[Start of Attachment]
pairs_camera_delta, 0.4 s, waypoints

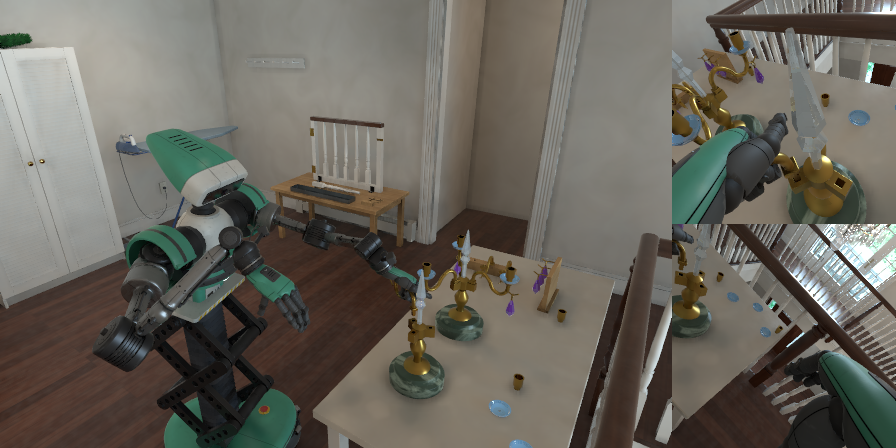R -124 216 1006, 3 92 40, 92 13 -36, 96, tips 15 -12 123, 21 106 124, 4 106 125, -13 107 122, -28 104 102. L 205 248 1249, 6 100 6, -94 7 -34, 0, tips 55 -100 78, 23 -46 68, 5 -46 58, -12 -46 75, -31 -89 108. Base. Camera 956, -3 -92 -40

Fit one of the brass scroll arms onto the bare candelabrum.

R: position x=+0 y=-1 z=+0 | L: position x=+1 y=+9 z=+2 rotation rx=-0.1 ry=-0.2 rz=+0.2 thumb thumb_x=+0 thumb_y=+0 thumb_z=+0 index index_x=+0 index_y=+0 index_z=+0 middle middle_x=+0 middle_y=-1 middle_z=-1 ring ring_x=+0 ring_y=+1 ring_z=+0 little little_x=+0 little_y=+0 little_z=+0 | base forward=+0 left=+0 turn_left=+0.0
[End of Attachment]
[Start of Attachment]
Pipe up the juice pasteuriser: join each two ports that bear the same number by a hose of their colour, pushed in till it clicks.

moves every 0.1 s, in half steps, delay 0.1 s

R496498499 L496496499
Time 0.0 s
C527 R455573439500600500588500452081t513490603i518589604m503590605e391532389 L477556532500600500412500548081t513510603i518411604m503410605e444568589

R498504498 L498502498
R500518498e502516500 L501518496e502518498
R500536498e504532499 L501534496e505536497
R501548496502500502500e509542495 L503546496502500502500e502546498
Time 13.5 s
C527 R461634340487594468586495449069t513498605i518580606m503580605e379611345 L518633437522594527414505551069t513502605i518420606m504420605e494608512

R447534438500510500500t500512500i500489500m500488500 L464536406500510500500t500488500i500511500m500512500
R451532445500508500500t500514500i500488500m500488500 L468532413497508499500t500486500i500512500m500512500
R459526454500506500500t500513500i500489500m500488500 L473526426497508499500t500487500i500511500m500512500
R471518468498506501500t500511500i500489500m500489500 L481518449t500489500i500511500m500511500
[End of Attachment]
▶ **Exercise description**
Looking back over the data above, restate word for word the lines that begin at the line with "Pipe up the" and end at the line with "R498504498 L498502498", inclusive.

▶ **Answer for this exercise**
Pipe up the juice pasteuriser: join each two ports that bear the same number by a hose of their colour, pushed in till it clicks.

moves every 0.1 s, in half steps, delay 0.1 s

R496498499 L496496499
Time 0.0 s
C527 R455573439500600500588500452081t513490603i518589604m503590605e391532389 L477556532500600500412500548081t513510603i518411604m503410605e444568589

R498504498 L498502498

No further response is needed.